AUFGETAUCHT! ORTE UND LEBENSRAUM FÜR STUTTGART

Neuer Stadtraum B14

Präsentation von asp Architekten & Koeber Landschaftsarchitektur am 7. Dezember 2022 bei dem öffentlichen Podiumsgespräch „Stadtleben versus Stadtautobahn“
1933 Charta von Athen . 1954 Leitsätze des Deutschen Städtetags . 1959 Die autogerechte Stadt, ein Weg aus dem Verkehrschaos

Die autogerechte Planung hat Städte unattraktiv gemacht und zu strukturell getrennten Fragmenten auf Quartiersebene geführt. Zertrennte Nachbarschaften und Netzwerke sind die Folge. Wie kann es weitergehen? Verzahnung der Projektebenen Bedarfe Stadtraum Verkehr.
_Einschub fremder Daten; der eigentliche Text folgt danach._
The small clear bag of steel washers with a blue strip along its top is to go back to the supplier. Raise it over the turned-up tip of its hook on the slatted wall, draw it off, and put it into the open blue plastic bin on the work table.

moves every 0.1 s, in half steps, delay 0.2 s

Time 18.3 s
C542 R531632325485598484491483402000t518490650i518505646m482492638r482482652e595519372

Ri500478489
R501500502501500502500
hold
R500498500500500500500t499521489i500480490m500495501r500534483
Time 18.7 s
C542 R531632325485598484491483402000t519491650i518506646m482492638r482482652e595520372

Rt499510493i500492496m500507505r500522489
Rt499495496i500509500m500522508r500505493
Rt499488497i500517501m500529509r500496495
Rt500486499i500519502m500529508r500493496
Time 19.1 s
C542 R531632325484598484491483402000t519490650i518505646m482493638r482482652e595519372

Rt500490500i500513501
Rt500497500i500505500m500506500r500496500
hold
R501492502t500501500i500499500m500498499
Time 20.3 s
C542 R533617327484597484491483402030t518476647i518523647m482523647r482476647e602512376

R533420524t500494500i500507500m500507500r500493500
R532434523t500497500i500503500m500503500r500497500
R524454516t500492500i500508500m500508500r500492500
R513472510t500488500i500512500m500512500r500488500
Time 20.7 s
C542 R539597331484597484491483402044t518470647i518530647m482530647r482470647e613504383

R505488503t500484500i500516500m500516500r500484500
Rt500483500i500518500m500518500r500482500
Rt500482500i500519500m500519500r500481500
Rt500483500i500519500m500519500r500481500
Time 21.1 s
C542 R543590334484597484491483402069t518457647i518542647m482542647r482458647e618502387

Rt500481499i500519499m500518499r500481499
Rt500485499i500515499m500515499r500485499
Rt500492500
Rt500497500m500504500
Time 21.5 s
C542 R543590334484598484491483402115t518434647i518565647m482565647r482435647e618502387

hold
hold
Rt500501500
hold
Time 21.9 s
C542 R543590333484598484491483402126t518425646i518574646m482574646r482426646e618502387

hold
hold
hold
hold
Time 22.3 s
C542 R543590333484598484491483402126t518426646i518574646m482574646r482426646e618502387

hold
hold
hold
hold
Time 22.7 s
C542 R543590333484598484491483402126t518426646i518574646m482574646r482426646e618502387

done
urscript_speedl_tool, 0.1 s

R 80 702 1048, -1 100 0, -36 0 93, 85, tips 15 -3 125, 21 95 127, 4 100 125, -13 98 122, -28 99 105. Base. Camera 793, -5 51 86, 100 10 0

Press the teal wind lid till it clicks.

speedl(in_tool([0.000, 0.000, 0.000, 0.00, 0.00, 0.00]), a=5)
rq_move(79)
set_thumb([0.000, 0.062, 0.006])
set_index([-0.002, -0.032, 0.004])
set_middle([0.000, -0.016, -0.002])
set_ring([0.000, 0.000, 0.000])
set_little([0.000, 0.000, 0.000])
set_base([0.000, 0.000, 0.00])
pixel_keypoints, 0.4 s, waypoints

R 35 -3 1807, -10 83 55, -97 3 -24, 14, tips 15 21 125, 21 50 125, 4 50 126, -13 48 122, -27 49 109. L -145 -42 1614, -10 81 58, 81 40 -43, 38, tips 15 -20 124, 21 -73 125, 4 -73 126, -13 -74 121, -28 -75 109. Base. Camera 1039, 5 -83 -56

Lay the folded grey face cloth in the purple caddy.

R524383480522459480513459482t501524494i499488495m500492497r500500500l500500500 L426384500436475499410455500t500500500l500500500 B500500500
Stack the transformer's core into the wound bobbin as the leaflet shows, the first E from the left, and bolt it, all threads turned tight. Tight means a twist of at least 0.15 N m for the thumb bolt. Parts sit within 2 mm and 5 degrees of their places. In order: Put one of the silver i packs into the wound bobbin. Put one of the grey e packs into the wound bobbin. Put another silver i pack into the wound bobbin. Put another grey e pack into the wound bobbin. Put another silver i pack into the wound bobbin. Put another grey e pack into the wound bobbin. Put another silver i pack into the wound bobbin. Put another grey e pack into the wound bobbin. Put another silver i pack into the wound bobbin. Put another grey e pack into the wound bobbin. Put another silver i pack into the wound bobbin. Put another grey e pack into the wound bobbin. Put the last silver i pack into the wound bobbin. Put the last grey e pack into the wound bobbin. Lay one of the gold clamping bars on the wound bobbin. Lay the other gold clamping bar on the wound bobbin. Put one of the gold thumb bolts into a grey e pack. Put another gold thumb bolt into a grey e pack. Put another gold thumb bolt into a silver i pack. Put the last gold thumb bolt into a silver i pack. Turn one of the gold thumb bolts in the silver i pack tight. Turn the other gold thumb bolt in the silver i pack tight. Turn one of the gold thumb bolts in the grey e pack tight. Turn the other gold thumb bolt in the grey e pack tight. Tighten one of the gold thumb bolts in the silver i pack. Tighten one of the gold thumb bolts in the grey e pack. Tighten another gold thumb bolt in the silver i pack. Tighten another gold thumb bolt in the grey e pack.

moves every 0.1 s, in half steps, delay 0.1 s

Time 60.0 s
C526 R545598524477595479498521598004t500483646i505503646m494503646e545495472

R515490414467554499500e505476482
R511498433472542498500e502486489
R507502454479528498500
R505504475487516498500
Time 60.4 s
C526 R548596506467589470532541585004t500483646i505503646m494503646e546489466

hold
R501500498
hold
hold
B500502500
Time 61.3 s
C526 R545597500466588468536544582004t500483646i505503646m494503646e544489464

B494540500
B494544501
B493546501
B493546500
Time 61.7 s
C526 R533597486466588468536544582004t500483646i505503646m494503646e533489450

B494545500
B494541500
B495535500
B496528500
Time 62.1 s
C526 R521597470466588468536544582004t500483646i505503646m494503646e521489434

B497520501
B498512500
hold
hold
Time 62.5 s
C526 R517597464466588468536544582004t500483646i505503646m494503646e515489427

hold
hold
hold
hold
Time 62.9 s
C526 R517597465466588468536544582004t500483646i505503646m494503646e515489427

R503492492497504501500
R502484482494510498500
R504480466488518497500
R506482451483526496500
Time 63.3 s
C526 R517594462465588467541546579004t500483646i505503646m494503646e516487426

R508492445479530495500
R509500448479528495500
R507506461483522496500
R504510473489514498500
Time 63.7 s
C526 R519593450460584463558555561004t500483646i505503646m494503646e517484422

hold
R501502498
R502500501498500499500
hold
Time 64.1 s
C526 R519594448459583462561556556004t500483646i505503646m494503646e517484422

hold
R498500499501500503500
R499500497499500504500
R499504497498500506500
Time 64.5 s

Hier sehen Sie die vollständige Präsentation

„STADTLEBEN VERSUS STADTAUTOBAHN“ AM 7. DEZEMBER 2022

Öffentliches Podiumsgespräch mit asp Architekten, Koeber Landschaftsarchitektur und dem Bürgermeister für Städtebau, Wohnen und Umwelt, Peter Pätzold am 7. Dezember 2022

Veranstaltungsort:
Evangelisches Bildungszentrum Hospitalhof Stuttgart
Büchsenstraße 33
70174 Stuttgart
Mittwoch, 7. Dezember 2022, 19:00 Uhr

Das Verbessern der Aufenthaltsqualität im Kulturquartier unserer Stadt und der Anziehungskraft der dort befindlichen Institutionen ist eines der großen Anliegen unseres Vereins. Haben doch bereits die Ergebnisse unserer Workshops „Aufbruch Kulturquartier“ und „Aufbruch Verkehrswende“ in die Ausschreibung „Neuer Stadtraum B14“ Eingang gefunden.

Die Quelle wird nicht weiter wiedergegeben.